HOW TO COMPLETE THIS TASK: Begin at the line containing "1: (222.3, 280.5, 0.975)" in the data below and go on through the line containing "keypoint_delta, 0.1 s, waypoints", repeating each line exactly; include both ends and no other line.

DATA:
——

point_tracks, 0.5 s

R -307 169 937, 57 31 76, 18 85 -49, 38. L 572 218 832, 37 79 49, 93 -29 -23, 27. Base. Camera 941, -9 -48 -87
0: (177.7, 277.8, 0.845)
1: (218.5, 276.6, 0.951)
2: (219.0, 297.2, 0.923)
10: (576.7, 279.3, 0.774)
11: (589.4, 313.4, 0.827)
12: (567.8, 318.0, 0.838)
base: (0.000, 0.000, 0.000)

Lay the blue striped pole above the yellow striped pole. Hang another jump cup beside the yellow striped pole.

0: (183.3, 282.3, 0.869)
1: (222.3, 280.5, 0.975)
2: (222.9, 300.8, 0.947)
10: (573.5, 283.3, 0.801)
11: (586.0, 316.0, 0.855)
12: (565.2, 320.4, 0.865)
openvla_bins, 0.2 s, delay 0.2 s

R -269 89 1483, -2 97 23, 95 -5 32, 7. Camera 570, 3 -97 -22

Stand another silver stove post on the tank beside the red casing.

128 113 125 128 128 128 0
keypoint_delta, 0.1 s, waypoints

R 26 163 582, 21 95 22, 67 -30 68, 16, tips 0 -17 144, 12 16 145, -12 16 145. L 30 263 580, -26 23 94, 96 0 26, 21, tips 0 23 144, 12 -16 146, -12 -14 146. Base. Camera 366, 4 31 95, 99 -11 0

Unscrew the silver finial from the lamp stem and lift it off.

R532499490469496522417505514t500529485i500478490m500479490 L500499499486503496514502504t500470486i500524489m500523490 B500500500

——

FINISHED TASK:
1: (222.3, 280.5, 0.975)
2: (222.9, 300.8, 0.947)
10: (573.5, 283.3, 0.801)
11: (586.0, 316.0, 0.855)
12: (565.2, 320.4, 0.865)
openvla_bins, 0.2 s, delay 0.2 s

R -269 89 1483, -2 97 23, 95 -5 32, 7. Camera 570, 3 -97 -22

Stand another silver stove post on the tank beside the red casing.

128 113 125 128 128 128 0
keypoint_delta, 0.1 s, waypoints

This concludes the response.